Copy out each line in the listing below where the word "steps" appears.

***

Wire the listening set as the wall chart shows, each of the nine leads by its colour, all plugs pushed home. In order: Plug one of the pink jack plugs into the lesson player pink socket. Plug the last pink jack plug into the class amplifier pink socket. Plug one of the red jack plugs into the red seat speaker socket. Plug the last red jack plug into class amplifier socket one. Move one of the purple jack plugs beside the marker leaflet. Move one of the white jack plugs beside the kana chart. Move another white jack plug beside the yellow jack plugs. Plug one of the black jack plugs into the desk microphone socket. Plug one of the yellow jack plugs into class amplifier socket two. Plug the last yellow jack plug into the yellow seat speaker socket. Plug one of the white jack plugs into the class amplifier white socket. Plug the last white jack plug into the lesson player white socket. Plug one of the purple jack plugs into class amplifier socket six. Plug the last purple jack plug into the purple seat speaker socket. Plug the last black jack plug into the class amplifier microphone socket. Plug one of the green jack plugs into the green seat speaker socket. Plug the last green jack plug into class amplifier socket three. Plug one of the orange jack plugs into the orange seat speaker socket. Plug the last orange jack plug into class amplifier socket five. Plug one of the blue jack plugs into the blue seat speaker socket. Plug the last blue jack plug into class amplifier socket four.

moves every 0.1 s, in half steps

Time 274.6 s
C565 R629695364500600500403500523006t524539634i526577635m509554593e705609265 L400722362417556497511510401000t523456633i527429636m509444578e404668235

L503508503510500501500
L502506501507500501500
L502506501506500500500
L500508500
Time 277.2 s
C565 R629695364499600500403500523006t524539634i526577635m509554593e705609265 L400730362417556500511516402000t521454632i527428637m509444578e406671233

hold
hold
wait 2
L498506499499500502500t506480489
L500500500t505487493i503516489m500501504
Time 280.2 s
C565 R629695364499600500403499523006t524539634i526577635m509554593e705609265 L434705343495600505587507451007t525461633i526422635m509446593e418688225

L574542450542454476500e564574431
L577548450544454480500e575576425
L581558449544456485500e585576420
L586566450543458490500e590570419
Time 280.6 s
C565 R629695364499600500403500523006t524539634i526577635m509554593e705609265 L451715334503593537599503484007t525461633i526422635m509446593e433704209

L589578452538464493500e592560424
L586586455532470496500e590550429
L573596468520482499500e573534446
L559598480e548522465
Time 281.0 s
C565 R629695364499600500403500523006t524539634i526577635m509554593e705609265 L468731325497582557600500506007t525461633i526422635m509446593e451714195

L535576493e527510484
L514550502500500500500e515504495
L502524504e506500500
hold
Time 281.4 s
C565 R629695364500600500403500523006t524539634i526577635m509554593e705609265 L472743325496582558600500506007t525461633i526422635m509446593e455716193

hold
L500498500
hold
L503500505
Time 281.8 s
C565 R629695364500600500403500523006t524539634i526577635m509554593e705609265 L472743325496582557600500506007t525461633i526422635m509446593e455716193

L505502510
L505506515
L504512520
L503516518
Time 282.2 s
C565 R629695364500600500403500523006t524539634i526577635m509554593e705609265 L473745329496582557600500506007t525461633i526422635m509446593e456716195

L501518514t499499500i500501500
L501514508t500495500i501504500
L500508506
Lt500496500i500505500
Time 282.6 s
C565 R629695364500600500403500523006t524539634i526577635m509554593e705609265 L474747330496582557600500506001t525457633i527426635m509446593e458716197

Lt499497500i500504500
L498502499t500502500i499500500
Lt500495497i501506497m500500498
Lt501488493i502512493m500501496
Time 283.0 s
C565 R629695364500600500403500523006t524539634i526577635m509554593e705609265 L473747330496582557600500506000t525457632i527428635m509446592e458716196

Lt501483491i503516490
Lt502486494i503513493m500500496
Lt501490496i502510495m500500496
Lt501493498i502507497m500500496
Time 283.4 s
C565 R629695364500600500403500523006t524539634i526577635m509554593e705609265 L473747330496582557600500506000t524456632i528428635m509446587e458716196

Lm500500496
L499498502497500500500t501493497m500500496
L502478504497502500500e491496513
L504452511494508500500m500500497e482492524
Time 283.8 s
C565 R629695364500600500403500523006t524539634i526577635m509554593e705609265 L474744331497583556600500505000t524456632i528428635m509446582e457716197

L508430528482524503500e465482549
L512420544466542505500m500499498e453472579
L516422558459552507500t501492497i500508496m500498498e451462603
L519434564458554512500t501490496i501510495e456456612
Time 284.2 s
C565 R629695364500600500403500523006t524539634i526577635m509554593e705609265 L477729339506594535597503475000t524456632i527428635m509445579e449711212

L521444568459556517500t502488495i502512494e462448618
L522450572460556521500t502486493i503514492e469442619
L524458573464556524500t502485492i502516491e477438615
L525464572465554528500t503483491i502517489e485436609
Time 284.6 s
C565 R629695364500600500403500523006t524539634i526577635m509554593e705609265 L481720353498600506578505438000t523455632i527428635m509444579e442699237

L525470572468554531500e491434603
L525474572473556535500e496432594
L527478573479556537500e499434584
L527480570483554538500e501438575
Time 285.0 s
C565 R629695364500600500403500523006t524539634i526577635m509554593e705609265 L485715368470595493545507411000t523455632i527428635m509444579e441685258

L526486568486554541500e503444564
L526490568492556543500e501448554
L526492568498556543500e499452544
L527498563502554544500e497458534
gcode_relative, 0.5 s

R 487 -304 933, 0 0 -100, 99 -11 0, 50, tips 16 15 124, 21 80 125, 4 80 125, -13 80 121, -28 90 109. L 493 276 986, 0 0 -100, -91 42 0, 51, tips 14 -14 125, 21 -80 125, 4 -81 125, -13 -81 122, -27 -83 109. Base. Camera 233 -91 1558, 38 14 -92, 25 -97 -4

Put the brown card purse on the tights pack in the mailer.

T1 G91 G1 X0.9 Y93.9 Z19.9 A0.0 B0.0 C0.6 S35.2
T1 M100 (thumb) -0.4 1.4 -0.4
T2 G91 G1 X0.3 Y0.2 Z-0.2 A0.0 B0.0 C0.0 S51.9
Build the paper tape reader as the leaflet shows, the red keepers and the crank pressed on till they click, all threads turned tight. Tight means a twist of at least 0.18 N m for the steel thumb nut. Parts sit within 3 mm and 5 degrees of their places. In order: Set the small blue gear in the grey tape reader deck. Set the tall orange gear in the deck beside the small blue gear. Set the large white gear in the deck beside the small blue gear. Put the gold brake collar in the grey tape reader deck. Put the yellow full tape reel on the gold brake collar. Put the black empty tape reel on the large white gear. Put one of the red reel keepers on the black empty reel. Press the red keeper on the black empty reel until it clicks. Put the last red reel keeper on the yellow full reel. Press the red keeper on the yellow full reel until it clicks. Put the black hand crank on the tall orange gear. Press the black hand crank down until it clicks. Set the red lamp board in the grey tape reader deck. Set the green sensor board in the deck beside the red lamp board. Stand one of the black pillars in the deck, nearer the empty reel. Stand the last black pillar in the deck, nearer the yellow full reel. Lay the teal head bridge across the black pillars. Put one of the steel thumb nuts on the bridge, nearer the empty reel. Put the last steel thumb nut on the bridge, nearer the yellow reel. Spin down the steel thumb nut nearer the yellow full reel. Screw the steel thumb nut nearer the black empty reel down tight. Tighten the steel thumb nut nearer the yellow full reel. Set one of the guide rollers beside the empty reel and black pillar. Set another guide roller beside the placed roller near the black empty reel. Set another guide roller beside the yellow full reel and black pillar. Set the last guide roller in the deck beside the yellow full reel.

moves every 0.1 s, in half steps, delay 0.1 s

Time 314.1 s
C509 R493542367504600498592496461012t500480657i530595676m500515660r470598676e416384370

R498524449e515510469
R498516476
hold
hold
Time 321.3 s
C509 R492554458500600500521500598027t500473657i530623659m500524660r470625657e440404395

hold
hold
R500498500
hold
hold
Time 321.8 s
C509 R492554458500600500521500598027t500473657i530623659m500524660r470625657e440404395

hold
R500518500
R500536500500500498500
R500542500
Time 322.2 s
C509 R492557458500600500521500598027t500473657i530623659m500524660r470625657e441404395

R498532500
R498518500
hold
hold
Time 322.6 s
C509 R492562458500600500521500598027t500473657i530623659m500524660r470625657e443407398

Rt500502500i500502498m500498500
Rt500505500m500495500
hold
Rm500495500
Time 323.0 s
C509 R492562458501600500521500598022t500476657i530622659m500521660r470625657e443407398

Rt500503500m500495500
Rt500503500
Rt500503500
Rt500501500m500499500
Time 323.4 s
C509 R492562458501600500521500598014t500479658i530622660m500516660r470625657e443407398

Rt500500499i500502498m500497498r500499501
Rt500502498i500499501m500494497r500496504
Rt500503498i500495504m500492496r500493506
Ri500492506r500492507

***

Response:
moves every 0.1 s, in half steps
moves every 0.1 s, in half steps, delay 0.1 s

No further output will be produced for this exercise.